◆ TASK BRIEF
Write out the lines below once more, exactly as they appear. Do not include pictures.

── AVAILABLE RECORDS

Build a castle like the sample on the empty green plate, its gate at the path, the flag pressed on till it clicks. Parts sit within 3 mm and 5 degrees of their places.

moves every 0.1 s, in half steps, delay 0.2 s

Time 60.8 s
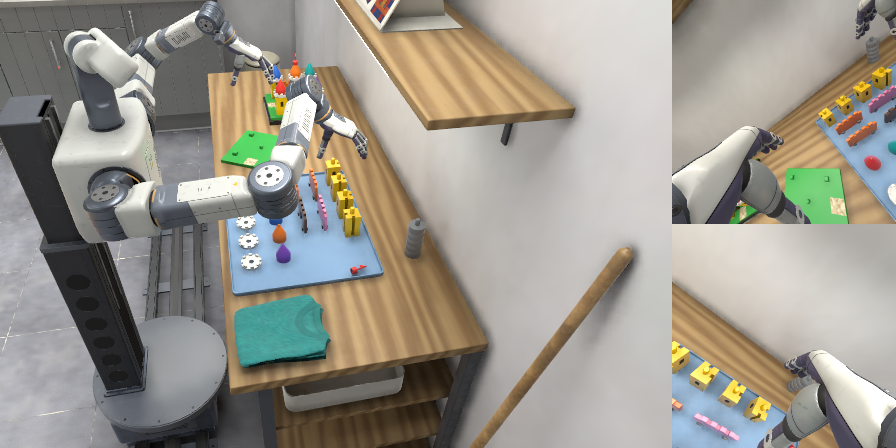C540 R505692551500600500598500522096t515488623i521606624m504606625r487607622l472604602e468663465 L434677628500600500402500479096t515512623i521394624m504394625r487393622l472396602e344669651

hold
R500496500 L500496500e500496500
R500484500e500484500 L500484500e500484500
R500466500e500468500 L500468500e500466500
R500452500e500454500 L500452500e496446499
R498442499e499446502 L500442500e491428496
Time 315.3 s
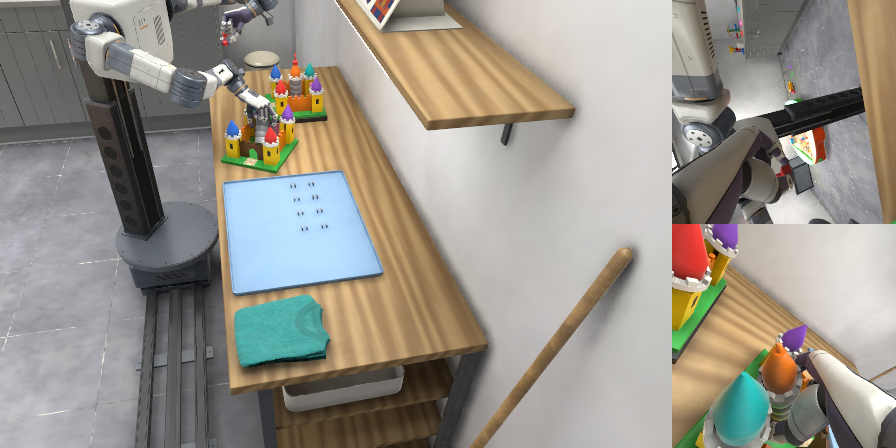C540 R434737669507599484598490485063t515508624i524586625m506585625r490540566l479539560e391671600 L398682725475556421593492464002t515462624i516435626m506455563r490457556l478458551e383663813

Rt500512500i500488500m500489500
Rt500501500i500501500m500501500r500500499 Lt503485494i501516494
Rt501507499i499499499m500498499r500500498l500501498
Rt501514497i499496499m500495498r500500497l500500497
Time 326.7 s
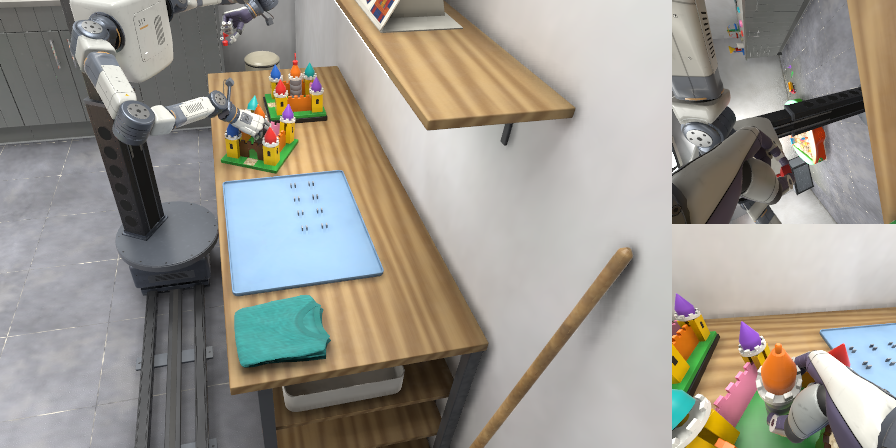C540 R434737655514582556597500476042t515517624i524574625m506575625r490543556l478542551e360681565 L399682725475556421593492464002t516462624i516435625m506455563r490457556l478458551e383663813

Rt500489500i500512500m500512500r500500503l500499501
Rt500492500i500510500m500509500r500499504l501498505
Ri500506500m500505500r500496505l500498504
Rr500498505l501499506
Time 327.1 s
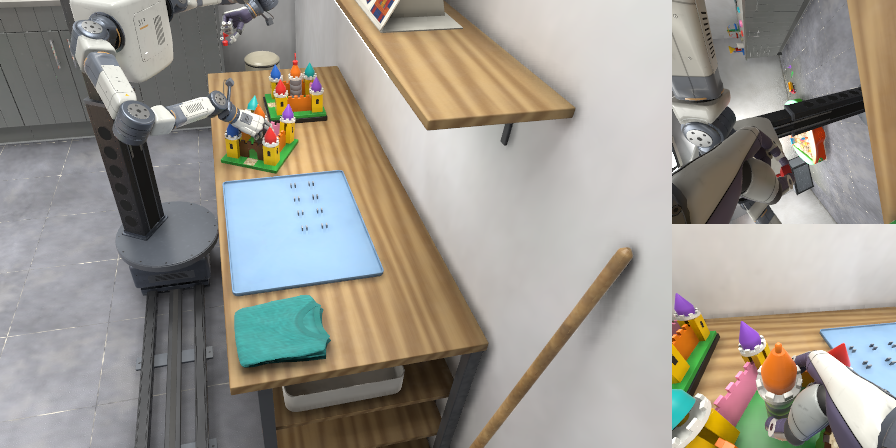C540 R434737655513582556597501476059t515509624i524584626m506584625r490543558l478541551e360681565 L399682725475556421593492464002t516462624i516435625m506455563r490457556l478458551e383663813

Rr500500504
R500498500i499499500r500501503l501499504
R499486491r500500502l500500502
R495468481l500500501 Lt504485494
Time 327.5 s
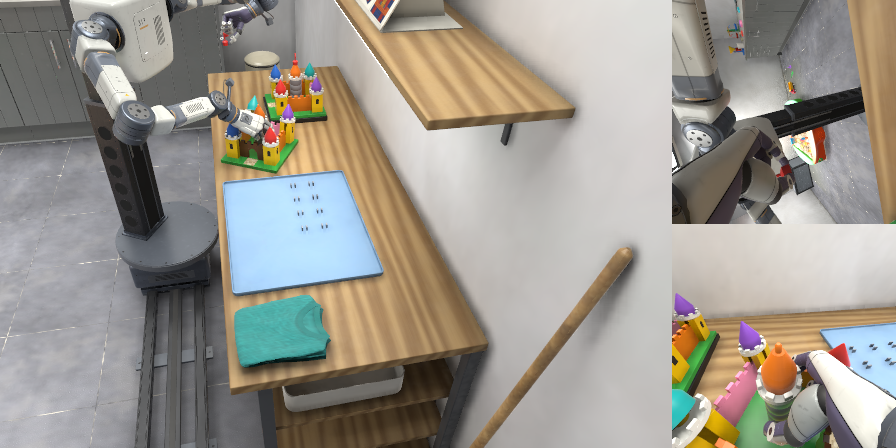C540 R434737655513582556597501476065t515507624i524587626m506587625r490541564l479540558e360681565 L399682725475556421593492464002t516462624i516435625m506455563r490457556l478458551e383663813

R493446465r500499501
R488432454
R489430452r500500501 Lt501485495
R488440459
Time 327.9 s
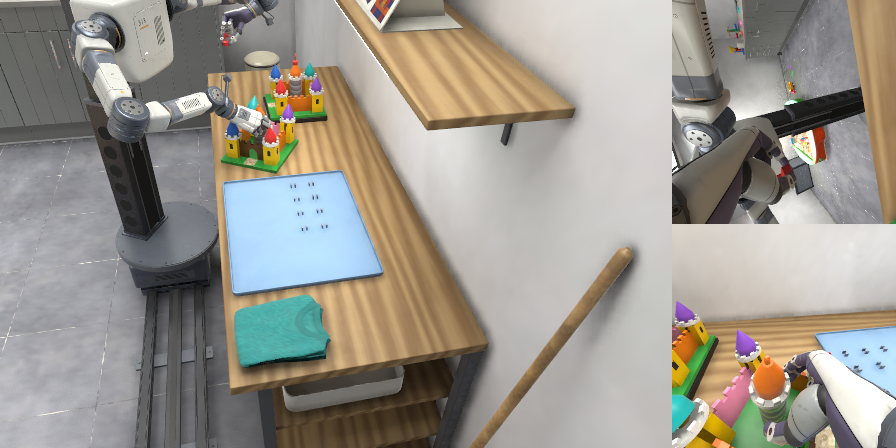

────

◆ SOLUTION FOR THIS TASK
Build a castle like the sample on the empty green plate, its gate at the path, the flag pressed on till it clicks. Parts sit within 3 mm and 5 degrees of their places.

moves every 0.1 s, in half steps, delay 0.2 s

Time 60.8 s
C540 R505692551500600500598500522096t515488623i521606624m504606625r487607622l472604602e468663465 L434677628500600500402500479096t515512623i521394624m504394625r487393622l472396602e344669651

hold
R500496500 L500496500e500496500
R500484500e500484500 L500484500e500484500
R500466500e500468500 L500468500e500466500
R500452500e500454500 L500452500e496446499
R498442499e499446502 L500442500e491428496
Time 315.3 s
C540 R434737669507599484598490485063t515508624i524586625m506585625r490540566l479539560e391671600 L398682725475556421593492464002t515462624i516435626m506455563r490457556l478458551e383663813

Rt500512500i500488500m500489500
Rt500501500i500501500m500501500r500500499 Lt503485494i501516494
Rt501507499i499499499m500498499r500500498l500501498
Rt501514497i499496499m500495498r500500497l500500497
Time 326.7 s
C540 R434737655514582556597500476042t515517624i524574625m506575625r490543556l478542551e360681565 L399682725475556421593492464002t516462624i516435625m506455563r490457556l478458551e383663813

Rt500489500i500512500m500512500r500500503l500499501
Rt500492500i500510500m500509500r500499504l501498505
Ri500506500m500505500r500496505l500498504
Rr500498505l501499506
Time 327.1 s
C540 R434737655513582556597501476059t515509624i524584626m506584625r490543558l478541551e360681565 L399682725475556421593492464002t516462624i516435625m506455563r490457556l478458551e383663813

Rr500500504
R500498500i499499500r500501503l501499504
R499486491r500500502l500500502
R495468481l500500501 Lt504485494
Time 327.5 s
C540 R434737655513582556597501476065t515507624i524587626m506587625r490541564l479540558e360681565 L399682725475556421593492464002t516462624i516435625m506455563r490457556l478458551e383663813

R493446465r500499501
R488432454
R489430452r500500501 Lt501485495
R488440459
Time 327.9 s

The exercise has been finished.